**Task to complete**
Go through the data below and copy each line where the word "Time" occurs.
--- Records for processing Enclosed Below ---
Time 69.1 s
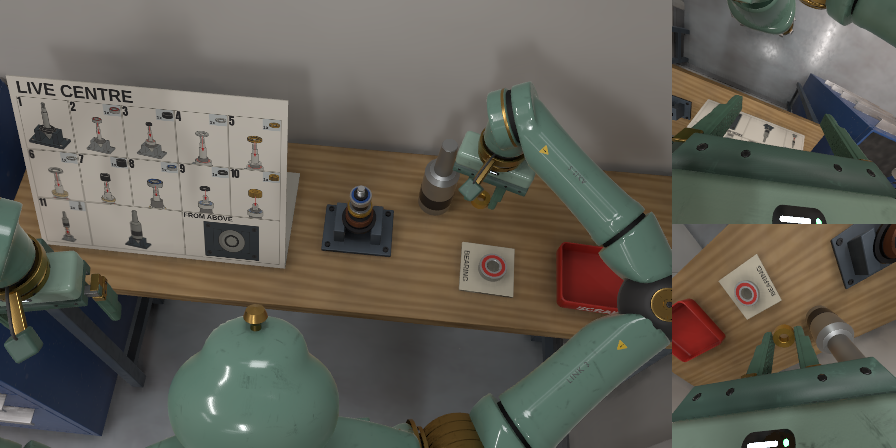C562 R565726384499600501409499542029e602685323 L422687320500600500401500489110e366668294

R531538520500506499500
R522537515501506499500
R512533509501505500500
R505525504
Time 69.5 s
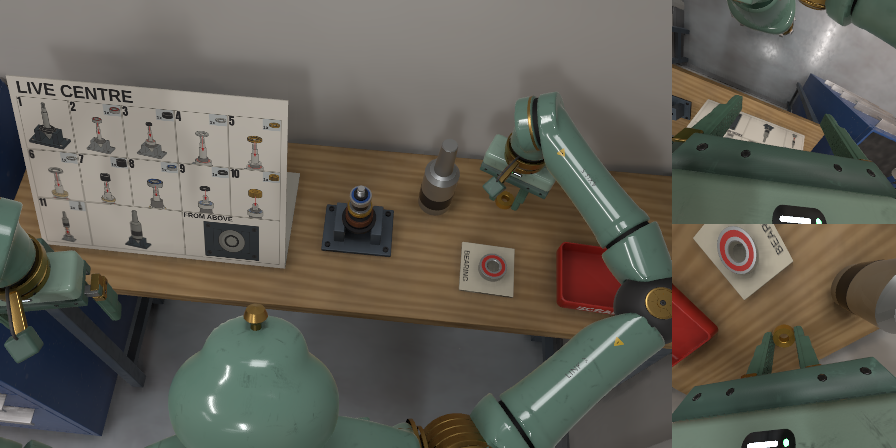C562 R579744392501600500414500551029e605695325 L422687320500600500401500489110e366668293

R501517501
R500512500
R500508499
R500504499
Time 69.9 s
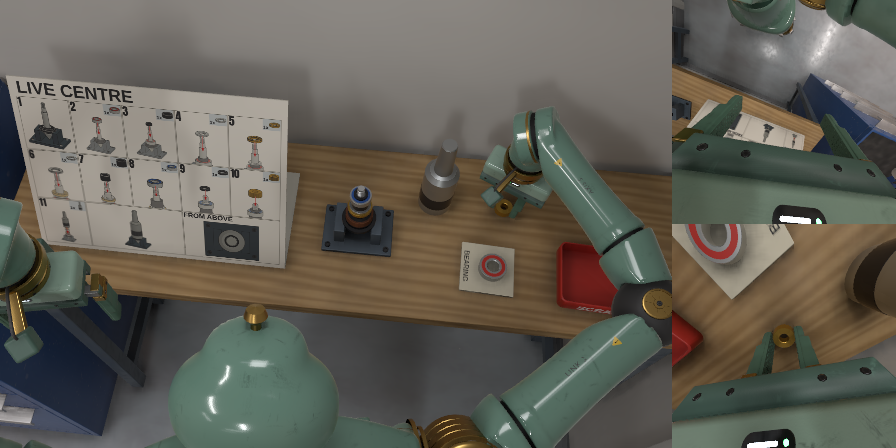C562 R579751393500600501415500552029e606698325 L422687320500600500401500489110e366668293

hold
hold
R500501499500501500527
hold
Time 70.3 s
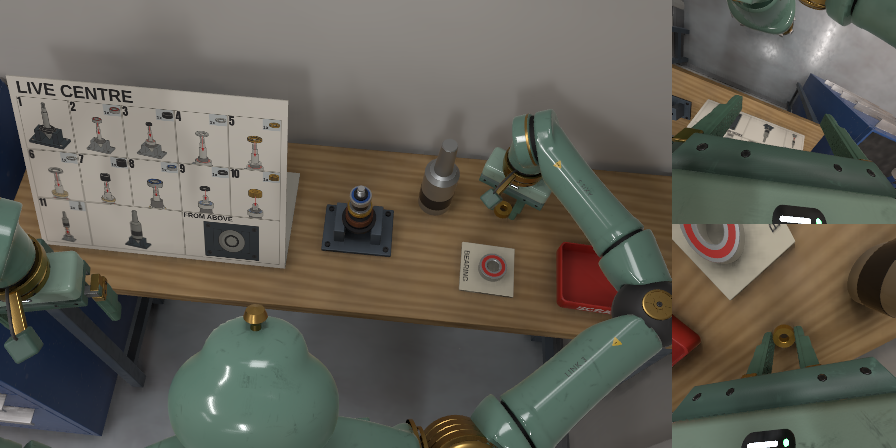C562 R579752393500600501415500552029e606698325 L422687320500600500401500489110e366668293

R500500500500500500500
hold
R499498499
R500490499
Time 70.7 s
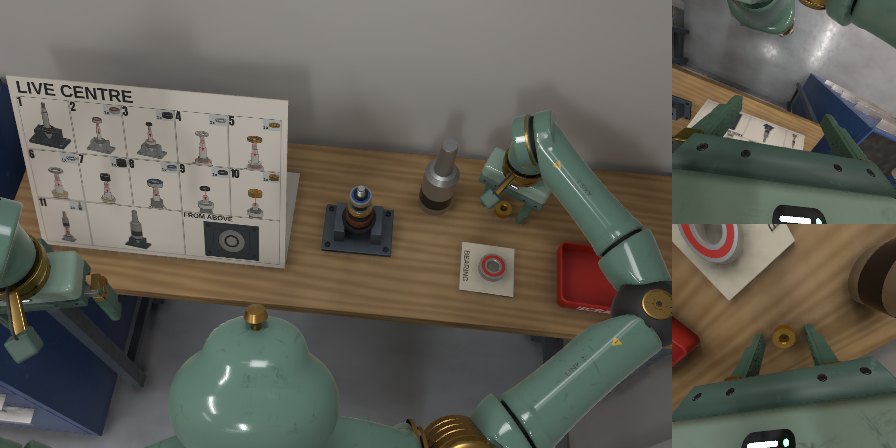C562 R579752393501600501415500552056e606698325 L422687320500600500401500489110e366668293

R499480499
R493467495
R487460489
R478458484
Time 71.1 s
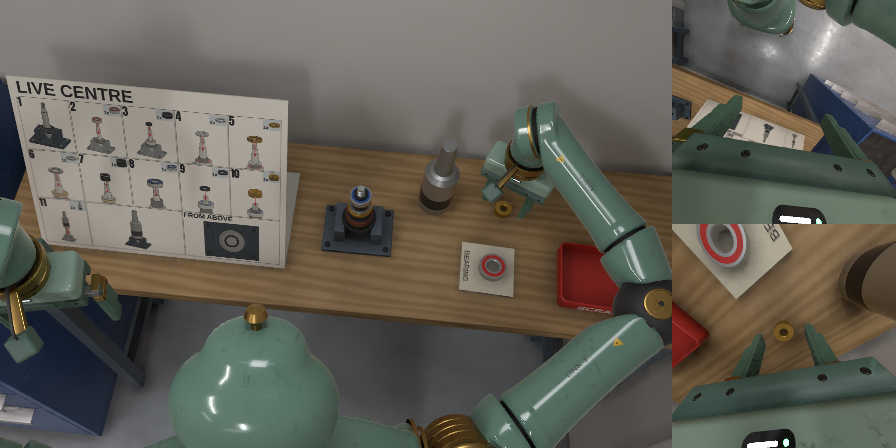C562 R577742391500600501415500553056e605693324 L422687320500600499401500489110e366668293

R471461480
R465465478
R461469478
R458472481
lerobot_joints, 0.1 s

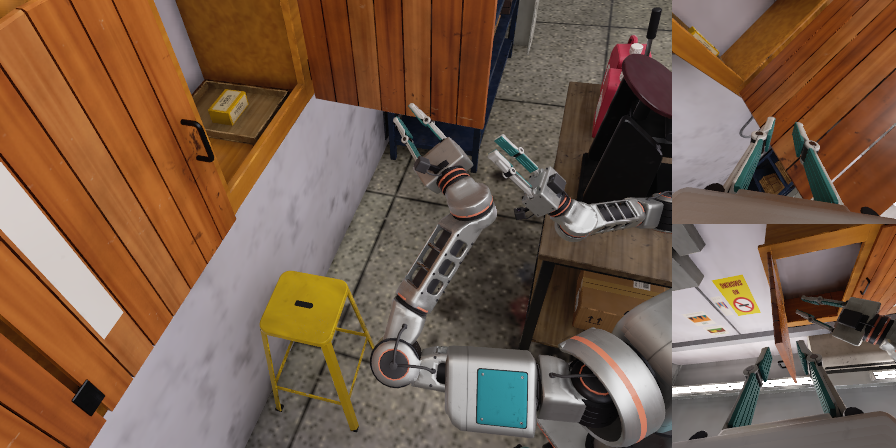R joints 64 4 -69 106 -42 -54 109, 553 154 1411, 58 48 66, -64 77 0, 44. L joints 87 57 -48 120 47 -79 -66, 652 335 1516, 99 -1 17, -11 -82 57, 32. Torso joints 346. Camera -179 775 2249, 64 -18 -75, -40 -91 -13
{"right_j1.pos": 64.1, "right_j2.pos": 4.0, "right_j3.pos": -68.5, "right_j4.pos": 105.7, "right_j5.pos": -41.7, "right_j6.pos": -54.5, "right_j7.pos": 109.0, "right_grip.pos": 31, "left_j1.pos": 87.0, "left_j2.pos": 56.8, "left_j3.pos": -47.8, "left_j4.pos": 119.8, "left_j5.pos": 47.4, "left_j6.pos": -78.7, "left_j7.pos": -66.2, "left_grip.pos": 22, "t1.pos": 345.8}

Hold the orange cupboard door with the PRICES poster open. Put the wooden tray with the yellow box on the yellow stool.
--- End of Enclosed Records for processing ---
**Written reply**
Time 69.1 s
Time 69.5 s
Time 69.9 s
Time 70.3 s
Time 70.7 s
Time 71.1 s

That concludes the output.